Friday, January 21, 2011

Relevancy Mechanics

If you're a software developer and you're interested in developing search applications, there are tons of resources on the web and in open source.  Lucene/Solr is a great example of industrial strength software with a vibrant community of developers and legions of implementers building quality applications on top of it.

I love Lucene because it pretty much solves the deep plumbing of search - creating dictionaries and postings list and providing support for accessing those data structures at search time.  And it does it really fast.  (A great general resource on the low-level plumbing of search is: Managing Gigabytes, though the title now sounds a little quaint.)  Using software like Lucene allows you to leave the critical bit-shifting, skip-listing, byte-squishing inner loops to experts like Michael McCandless who work on Lucene full time - and you get build cool stuff on top of that.

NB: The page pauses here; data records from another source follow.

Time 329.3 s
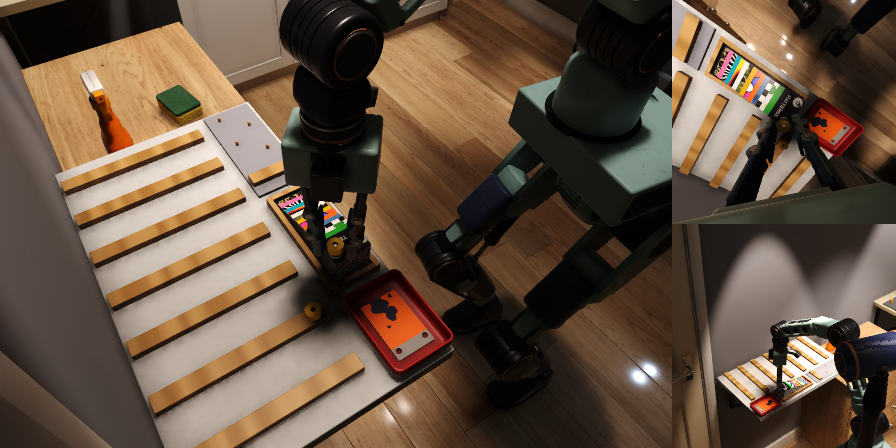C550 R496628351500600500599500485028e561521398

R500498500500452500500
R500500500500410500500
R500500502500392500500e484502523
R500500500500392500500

As vibrant and prolific as the Lucene and Solr community is, there is surprisingly little out there on the nuts and bolts of relevancy in a commercial setting.  There is lots on the plumbing - piping data into the appropriate place, scaling, replication, performance issues - but much less on field weighting, global IDF, document length normalization, intelligent stop words, objective measures of relevancy, static rank, putting the Porter Stemmer out of our misery!  These are the things I plan to write about and hopefully discuss with others about here.